I can’t do this anymore, I think as I walk away from Adam’s office. It’s not worth the risk. I stand to lose everything; Carl will never forgive me if he finds out and I’m not sure I can count on Adam to stand by me. I was stupid to have become involved; I knew it was wrong but I was too weak, and Adam too persuasive. But really, I only have myself to blame. When did I decide that what I had before wasn’t enough?
The bell rings for the start of lessons and I make my way to the staff room, safe in the knowledge that it’ll be empty. I drink a cup of coffee that I don’t really want, wondering how I’m going to fill the time before going to Elise’s. There’s always a costume that needs to be mended and I’m able to sew without thinking too much about what I’m doing, so I tip what’s left of my coffee down the sink and leave the room. The students should already be in class at this time of the day—no one has free periods first thing in the morning—so when I see someone leaving surreptitiously through a side door my suspicions are immediately aroused.
‘Well, I’ll be blowed,’ I murmur, realizing that it’s Imogen. ‘Where the hell does she think she’s going?’ I march after her, intending to ask her if she’s going to visit her sick father, just to see her squirm. Adam said he’s an optician in town but I doubt she’s going there, not at this time of day. So where does she live? I wonder as I hurry after her. With her father or with her grandparents? Does she even have grandparents, or was that another of her lies?

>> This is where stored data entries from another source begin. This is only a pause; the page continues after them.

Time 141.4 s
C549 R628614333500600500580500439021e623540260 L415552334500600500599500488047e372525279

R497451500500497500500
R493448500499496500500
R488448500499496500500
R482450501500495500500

I follow her across the inner courtyard, trying to time my footfalls with hers so that she won’t hear my steps echoing behind her. She goes through the front gate and onto the street, then runs across the road, narrowly avoiding being run over by a bus. With a blast on its horn, the bus rushes past and as it pulls into a nearby bus stop, I get ready to cross over. But Imogen has gone. I look around in bemusement, pulling my cardigan closed, because there’s a chill in the air. How does she do that, being there one minute and not the next? She was right in front of me a few moments ago. There aren’t many people around so she should be easy to spot—yet I can’t see her. And then, just as the bus is about to move off, I see her long blond hair swinging behind her as she walks along the top deck. Without thinking about what I’m doing, I dash across the road and leap onto the bus, nearly being smashed between the doors as they close.